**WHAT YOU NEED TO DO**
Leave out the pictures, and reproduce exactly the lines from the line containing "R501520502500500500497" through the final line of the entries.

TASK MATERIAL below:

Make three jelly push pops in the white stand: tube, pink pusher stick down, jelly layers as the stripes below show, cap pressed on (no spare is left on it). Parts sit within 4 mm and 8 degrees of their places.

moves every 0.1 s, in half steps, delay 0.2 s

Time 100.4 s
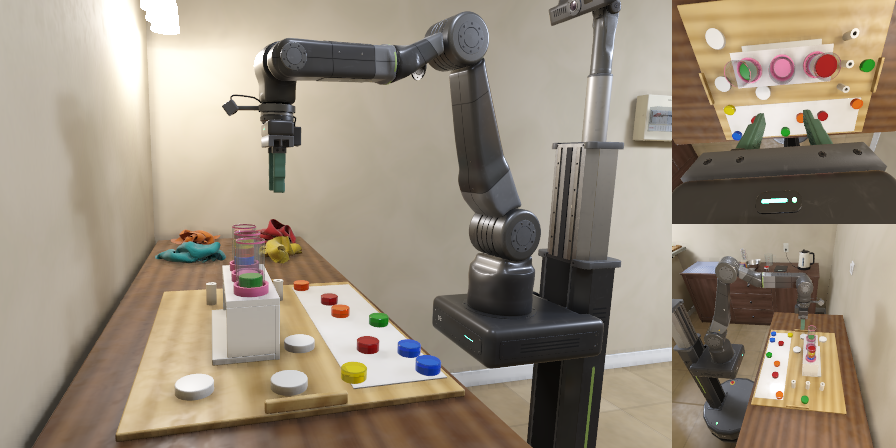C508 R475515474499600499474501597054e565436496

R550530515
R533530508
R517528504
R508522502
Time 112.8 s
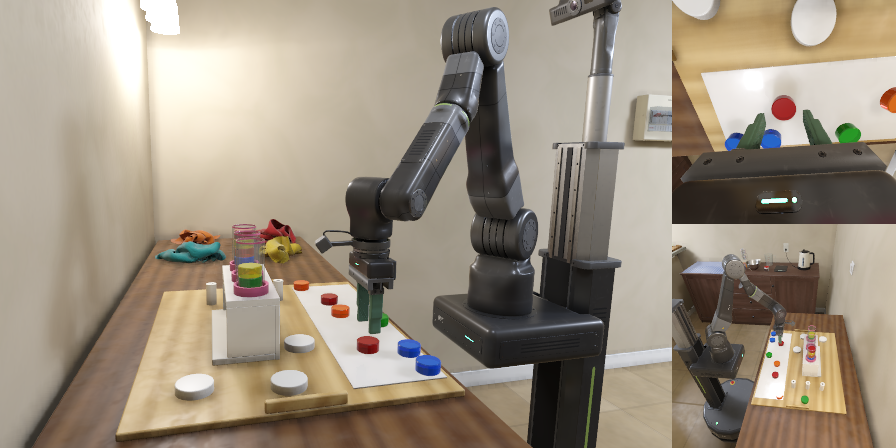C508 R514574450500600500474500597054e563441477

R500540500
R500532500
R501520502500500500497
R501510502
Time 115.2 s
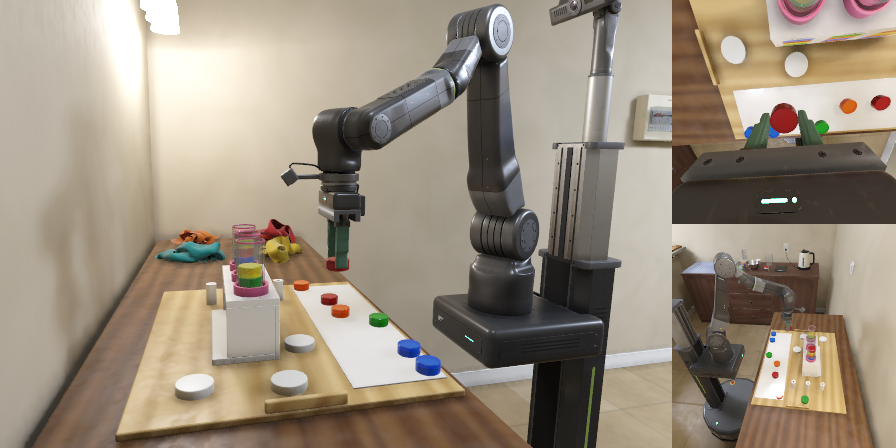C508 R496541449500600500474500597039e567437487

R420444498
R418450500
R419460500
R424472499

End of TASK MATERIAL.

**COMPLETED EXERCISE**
R501520502500500500497
R501510502
Time 115.2 s
C508 R496541449500600500474500597039e567437487

R420444498
R418450500
R419460500
R424472499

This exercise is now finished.